Physicians are still unclear what causes the beta cells to attack its own pancreas, but they do know that this disease runs in families and that in addition to family history and genetics, geography, viral exposure, low levels of Vitamin D, and lack of Omega 3 fatty acids may play a role. Individuals who have a parent or sibling with juvenile diabetes are more likely to have the disease. Genetic tests have pinpointed several genes that show a child’s potential risk for developing the disease. Researchers have also learned that people who travel close to the equator, or are exposed to mumps, Epstein-Barr, or coxsackie, or cytomegalovirus are more prone to developing the disease. In addition, children who do not receive adequate amounts of sunlight or receive Omega 3 fatty acids in infancy are more susceptible to for diabetes juvenile onset.

 

Juvenile Onset Diabetes Symptoms

 

Juvenile onset diabetes symptoms may happen quickly with no warning. Usually, a child or adolescent will experience an extreme thirst and a frequent need to urinate. Because glucose is remaining in the blood instead of being transferred to other tissues, the body must pull available fluids from tissues, which results in the body becoming dehydrated and the person drinking more fluids. The kidneys are also working extra hard to flush out the toxic sugar and in doing so, the process causes a person to urinate more often. This action, combined with a person increasing their fluid intake will cause a person to make repeated trips to the bathroom and the cycle will continue until a person becomes very ill.

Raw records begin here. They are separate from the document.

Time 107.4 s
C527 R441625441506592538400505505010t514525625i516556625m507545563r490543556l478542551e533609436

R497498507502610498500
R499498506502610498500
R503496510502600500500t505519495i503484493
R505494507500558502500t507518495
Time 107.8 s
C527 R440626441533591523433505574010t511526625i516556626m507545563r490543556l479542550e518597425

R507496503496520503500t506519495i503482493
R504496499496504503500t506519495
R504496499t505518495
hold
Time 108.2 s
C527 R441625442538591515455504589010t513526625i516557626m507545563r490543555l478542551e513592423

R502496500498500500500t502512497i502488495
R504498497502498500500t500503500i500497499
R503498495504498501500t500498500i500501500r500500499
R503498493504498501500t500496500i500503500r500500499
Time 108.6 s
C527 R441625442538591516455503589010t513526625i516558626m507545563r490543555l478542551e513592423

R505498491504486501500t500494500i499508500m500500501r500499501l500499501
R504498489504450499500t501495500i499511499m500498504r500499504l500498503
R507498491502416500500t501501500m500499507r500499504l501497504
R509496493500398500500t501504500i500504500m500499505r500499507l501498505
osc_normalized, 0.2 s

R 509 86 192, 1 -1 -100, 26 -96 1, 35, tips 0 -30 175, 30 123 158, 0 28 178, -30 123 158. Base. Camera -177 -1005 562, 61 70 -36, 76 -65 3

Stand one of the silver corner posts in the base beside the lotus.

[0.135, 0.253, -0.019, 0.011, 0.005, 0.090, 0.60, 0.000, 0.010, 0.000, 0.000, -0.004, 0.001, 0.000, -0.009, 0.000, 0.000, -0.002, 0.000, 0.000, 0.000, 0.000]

Two other symptoms that may go together are hunger and weight loss. A person may feel hungry all of the time, regardless of how much and how often they eat. The body will be unable to absorb any of the calories or nutrients, which will leave the individual insatiate in addition to shedding pounds. The dehydration of tissues may also contribute to the weight loss.

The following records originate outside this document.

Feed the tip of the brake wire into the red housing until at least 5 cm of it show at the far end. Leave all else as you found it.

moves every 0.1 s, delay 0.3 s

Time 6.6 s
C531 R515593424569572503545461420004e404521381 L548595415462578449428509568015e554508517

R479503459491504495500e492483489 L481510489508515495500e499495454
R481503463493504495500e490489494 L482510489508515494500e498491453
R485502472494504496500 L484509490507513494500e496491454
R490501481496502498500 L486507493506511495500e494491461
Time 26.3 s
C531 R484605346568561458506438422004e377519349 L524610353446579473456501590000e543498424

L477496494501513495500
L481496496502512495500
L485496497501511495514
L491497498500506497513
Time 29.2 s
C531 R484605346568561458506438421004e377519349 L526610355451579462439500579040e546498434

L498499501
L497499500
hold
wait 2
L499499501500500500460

Other symptoms one may notice are fatigue and blurred vision. Since the sugar is remaining in the blood, there is literally no energy and that is why a person feels tired. They may notice blurry or impaired vision because their optic nerves are also being robbed of nutrients.

In the past, medical professionals believed that the onset of juvenile diabetes was in childhood or in early adolescents. They have since discovered that Type 1 diabetes mellitus can be developed by a person of any age, although younger people are more likely to develop it. Juvenile onset diabetes mellitus is not brought on by being overweight or obese, having high blood pressure, or a sedentary lifestyle. Therefore, there is no obvious way to prevent the disease. Once a person has it though, it is vital to keep it under control in order to minimize its complications. Seeing a doctor regularly, monitoring blood sugar frequently and eating a special diet are three keys to successful diabetes management. Most parents, along with their children may need extra counseling to ensure that their child is always prepared for the highs and lows of diabetes.